“Don’t talk back to me, Luna. Not about this. Take your photography class if you want to, but do not see Lex Gorgon again, is that understood?”
“What if I say no?”
The silence that followed was the eye of the storm. I knew no matter what came next it would be chaos, an utter collapse of everything I knewbefore. But I was on a roll, tumbling down a slippery slope I could only hope ended in being a better me.
“Then you’re out of here,” Mom said finally, so soft and silken, her words like snakes in the grass coming for me.
Only, I wasn’t afraid of snakes anymore.
I’d faced Lex’s Timber rattlesnake, kissed the serpents on her thighs, and sucked a bruise onto the snake’s tongue that licked her carotid artery on the side of her neck.
“You’d kick me out for being friends with her?” I confirmed, trying to swallow down the surge of hurt like bile on the back of my tongue. “Are you serious, Mom? She’s just a girl.”
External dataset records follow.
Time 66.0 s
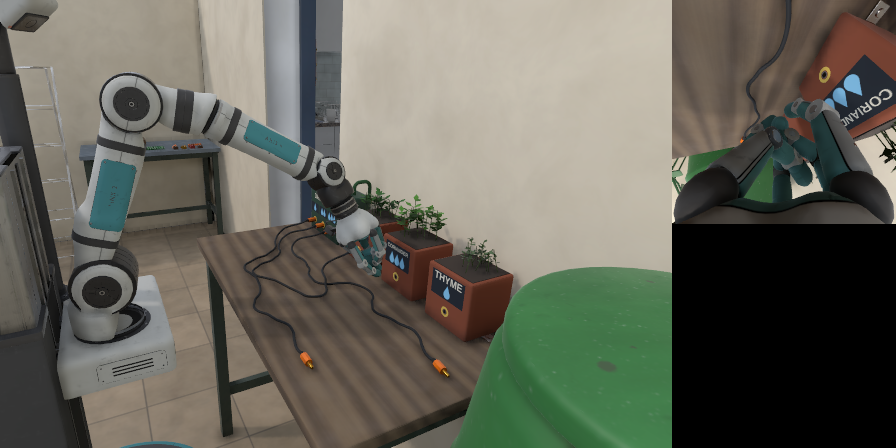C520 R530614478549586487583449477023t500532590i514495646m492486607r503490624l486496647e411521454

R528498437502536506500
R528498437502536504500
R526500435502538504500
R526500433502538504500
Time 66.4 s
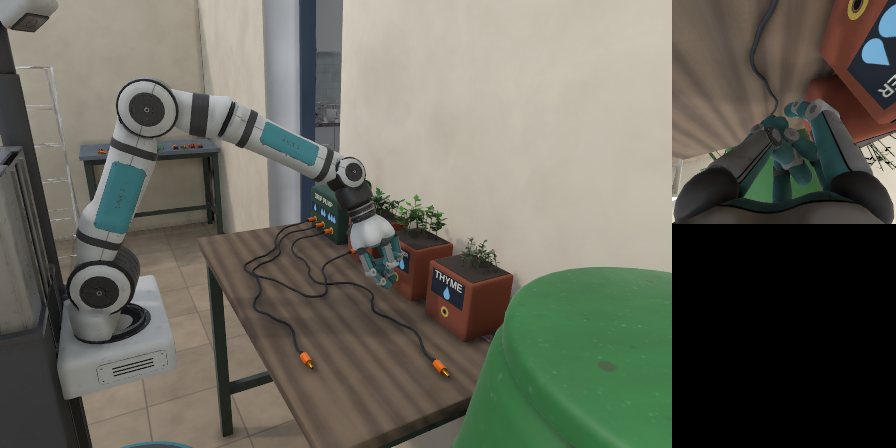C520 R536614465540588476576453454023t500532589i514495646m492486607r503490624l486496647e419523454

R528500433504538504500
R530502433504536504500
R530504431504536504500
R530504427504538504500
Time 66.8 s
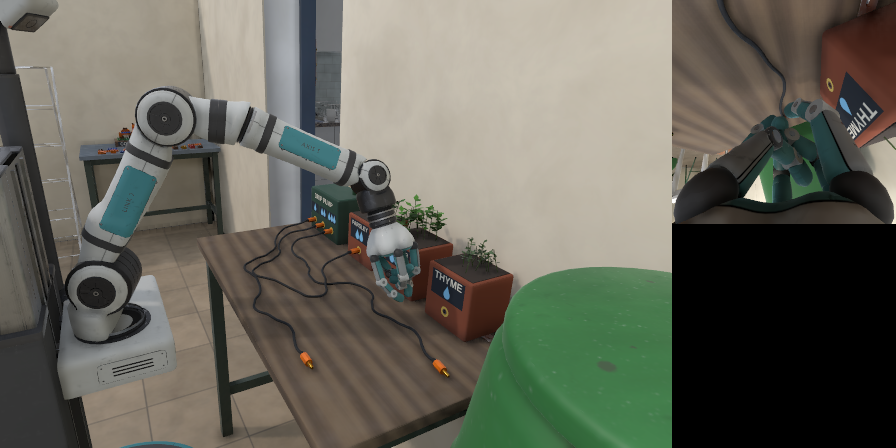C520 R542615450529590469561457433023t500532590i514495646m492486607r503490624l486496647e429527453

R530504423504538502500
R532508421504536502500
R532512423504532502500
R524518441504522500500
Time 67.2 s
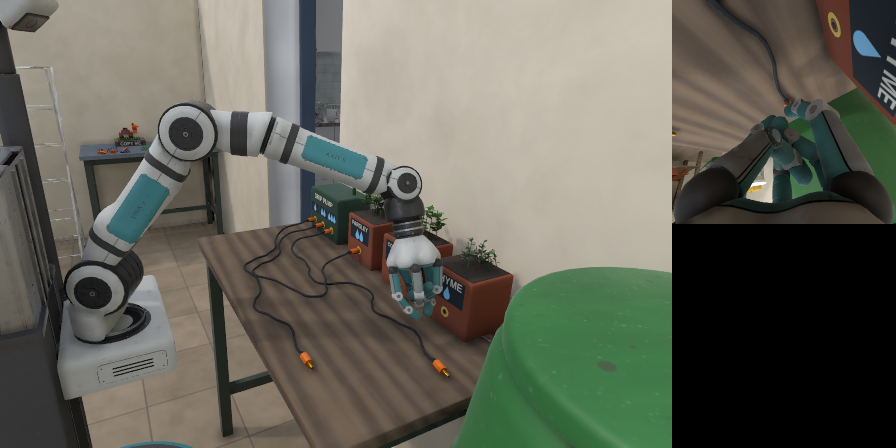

“She’s the devil,” she snapped, “and she’s trying to take me down!”
Ah, there it was.
The truth.
She wasn’t scared of what Lex would do to me, but her.
I’d always known Mom was selfish, but it was as obvious and unchangeable as the sun or the moon in the sky. I’d never thought to take umbrage with it, never thought about how unfair it was of her to put herself first again and again. We’d moved every few years growing up so she could take new jobs at universities across the country even though it meant making friends was difficult. I learned to cook when I was eight, so I could make dinners for us both when she got home late from work. She never went to my field hockey games even though she liked to brag about my awards, and she forced me to do mother/daughter photo shoots every year so she could add to the collection of faux domestic bliss on the table behind her desk in her office.
I was just a part of her illusion to having it all. Something meant to be seen, not heard like some throwback to children from the eighteen-hundreds or even the fifties.
Well, no fucking more.
“Don’t you think Lex has more things to worry about than whatever you think she’s after you for? She was attacked on campus, and she had the courage to return. How can you hate her for that?”
Mom opened her mouth to say something, then curled her lips under her teeth to stop herself.
Something ominous churned in my belly.
“Unless…you actually did something to warrant her anger,” I murmured.
Lex was filled with rage, I knew that. I thought most of it was directed at Professor Morgan, a little to men who thought they were above consent, and women who judged her for what had happened on Halloween as if it was her fault.
But…I remembered the ugly anger in Mom’s voice as she’d spoken about what happened to Lex and her conversation with Professor Morgan. Suddenly, it was all cast in a different light.
Mom had never been a dumb sheep blindly following the lead of others. She didn’t believe Morgan hadn’t raped Lex.
She knew he had.
And she was trying to cover it up because a scandal at Acheron while she was president would hurt her chances of achieving her dream of being president of Cambridge University.
The pain of the truth arrowed through me so sharply I lost my breath.
“You knew what he’d done,” I breathed, tears pooling in my eyes as I stared at the woman who’d given birth to me and realized she was a dangerously selfish creature. “You hushed it up so it wouldn’t affect your candidacy at Cambridge.”
Mom stared at me with cold eyes. “Don’t be ridiculous, Luna.”
“Don’t fucking gaslight me, Mom.”
“Language.”
“Fuck your language,” I shouted, stalking closer, so enraged I couldn’t see straight. “Are you serious right now? Did you know about the others too? About what Jerrod Ericht had done? And the Delta Alpha fraternity that was in the paper this morning?”
She stared at me thin-lipped, hands fisted at her sides.